2. The importance of a strong network cannot be overstated.

Relationships are everything not just in our personal lives, but in the professional world too. Having a strong network of other business owners and colleagues can be a defining factor in growth and success.

While I initially underestimated how valuable this could be, I quickly learned how vital these relationships are. As I became more connected in the business community, my network became crucial for recommendations and support. The most trusted form of organic marketing will always be word-of-mouth referrals, and my connections helped me reach new customers.

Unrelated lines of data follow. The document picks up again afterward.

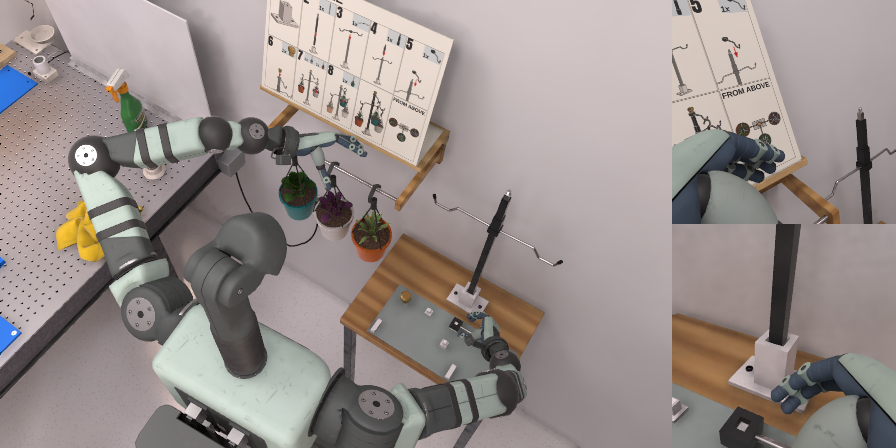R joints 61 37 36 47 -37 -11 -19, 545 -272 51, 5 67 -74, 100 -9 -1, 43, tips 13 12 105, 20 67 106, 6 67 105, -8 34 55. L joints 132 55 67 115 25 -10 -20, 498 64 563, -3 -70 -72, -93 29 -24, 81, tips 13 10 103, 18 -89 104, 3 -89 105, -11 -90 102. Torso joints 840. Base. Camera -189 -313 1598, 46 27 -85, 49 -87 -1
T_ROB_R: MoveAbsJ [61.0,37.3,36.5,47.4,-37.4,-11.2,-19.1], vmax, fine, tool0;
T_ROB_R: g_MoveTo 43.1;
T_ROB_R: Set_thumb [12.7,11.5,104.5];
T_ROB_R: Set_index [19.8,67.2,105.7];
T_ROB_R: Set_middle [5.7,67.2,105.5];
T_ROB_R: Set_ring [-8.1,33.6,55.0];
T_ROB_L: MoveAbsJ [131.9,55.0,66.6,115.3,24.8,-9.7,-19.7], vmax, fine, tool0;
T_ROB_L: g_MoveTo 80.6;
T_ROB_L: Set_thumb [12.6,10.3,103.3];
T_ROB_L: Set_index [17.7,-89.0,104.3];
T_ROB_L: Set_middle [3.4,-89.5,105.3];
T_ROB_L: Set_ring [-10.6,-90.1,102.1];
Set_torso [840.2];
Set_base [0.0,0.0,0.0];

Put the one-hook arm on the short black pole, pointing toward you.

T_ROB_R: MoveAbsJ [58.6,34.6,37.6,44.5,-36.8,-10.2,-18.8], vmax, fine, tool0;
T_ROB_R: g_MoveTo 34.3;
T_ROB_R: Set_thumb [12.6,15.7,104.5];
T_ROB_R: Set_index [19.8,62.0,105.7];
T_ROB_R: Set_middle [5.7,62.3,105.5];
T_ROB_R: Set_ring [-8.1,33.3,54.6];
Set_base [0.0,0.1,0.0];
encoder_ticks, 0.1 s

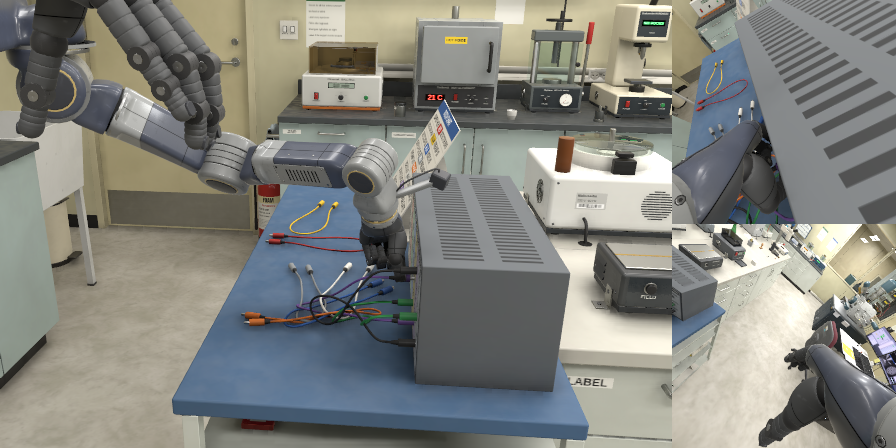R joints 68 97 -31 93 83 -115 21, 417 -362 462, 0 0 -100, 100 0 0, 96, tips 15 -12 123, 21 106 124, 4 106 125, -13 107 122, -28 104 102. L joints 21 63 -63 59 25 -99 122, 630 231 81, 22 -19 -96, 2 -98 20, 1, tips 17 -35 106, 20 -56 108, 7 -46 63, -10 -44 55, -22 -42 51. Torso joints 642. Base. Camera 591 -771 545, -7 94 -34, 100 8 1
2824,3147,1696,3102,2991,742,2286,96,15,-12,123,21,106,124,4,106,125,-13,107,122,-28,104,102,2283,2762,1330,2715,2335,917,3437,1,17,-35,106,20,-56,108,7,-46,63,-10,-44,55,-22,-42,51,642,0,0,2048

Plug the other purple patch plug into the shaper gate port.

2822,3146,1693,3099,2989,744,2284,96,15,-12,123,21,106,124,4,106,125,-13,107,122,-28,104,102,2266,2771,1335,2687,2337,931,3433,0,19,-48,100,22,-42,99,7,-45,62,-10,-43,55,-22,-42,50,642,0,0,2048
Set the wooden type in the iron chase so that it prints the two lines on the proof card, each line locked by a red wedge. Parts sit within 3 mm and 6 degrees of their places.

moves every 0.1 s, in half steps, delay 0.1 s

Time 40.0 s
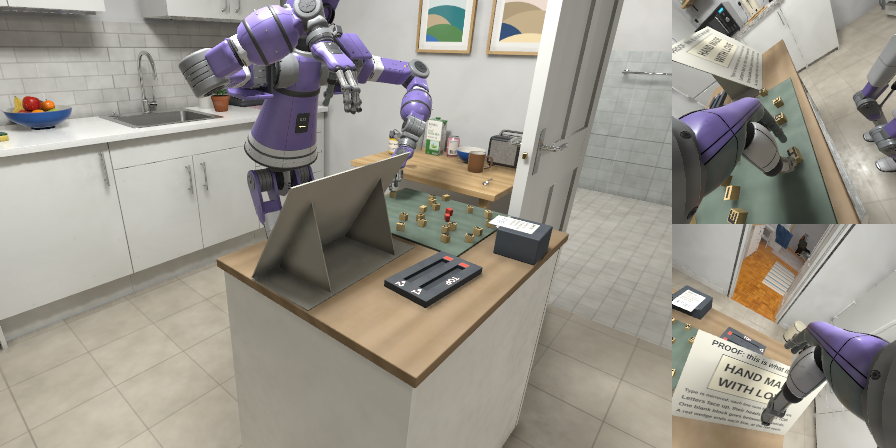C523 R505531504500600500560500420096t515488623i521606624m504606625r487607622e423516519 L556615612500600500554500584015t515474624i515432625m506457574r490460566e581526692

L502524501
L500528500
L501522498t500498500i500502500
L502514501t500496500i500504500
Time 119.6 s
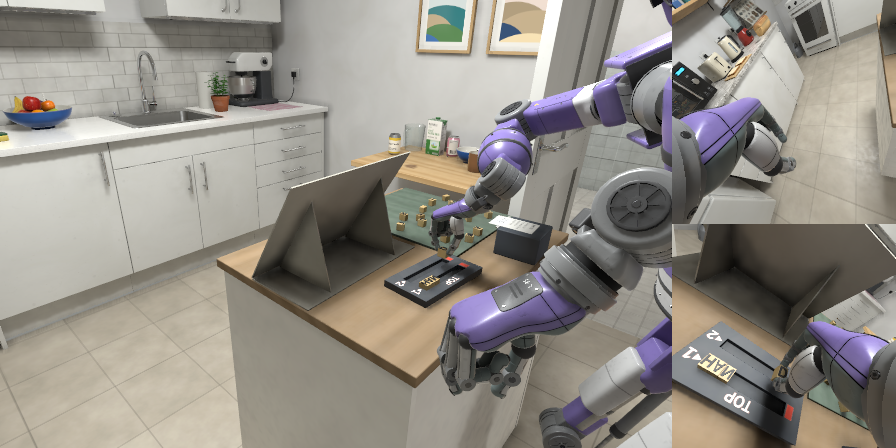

But beyond the free advertising, I also had a trusted circle of peers that I could turn to when I needed guidance that only another business owner could provide. This could be on everything from tricky customer service issues, to recommendations on tools and technology, to strategies for engaging with the community. They provided advice on how to solve my challenges based on their own experiences, and this helped to inform my decision making and let me avoid making the same mistakes.

3. You are going to make a lot of mistakes.

It’s easy to get caught up in your mistakes – and some days it felt like I was wrong all the time.

I did a lot of research prior to opening my business, and then I used that research to inform my decision making. While research is important, so is real-life feedback and experience. “Trial and error” is a part of every great invention, and every great business.

Why? Because most of us are doing things for the first time, without a roadmap or perfect data. In fact, the single biggest lesson I learned as an entrepreneur was how to confidently make decisions with incomplete information. This skill has been a game changer in every aspect of my career – from my own business, to marketing for major brands, to my work on the agency side – and has also been applied to my personal life.

You are never going to have truly complete information. So, instead of being stuck on what you don’t know, you have to figure out how to get comfortable with trusting yourself, listening to your intuition, and making the best judgment on how to move forward.

You’re going to make a wrong move at some point – like I said, it’s inevitable. The only problem with mistakes is if you keep repeating the same ones. Be decisive, implement and learn, and then act quickly to adapt as needed.

4. Innovation does not have to be expensive, but it does have to be impactful.

You need to be innovative to remain competitive. It’s a simple truth.

Innovation can take many forms, but one of the most important is continually improving and enhancing customer experiences. Having a customer-centric mindset is essential.

It’s not always about spending more and making huge investments in cutting-edge technology. Instead of viewing innovation as a financial investment, identify new ways to delight your customers using the resources you already have.

Here’s an example: when I was running my own business, we created a loyalty program to encourage repeat customers and reward them for coming back. We considered creating a tech-based loyalty program, but decided to start with physical cards to test customer interest before making the investment. In the end, physical cards ended up being exactly what we needed to make the loyalty program a success, and a more expensive option was not necessary.

The key to standing out from the competition will be understanding the evolving demands of your customers and finding a unique way for your business to keep meeting their needs.

Bonus: this experience is unlike any other.

I wish I knew not only how hard running a business would be, but also how rewarding. Wearing every hat (often simultaneously) can be very stressful, but is also an incredible learning opportunity.

This is part of the reason why I came to BILL. My career was irrevocably shaped by my experiences as a small business owner, and our close relationship with our SMB customers gives us a front-row seat to their challenges and successes.

Each of those 5.5 million new business applications represents an idea come to life and a story waiting to be told. I am excited to see, and be inspired by, these stories and journeys for years to come.

Sarah Acton is the Chief Marketing Officer at BILL.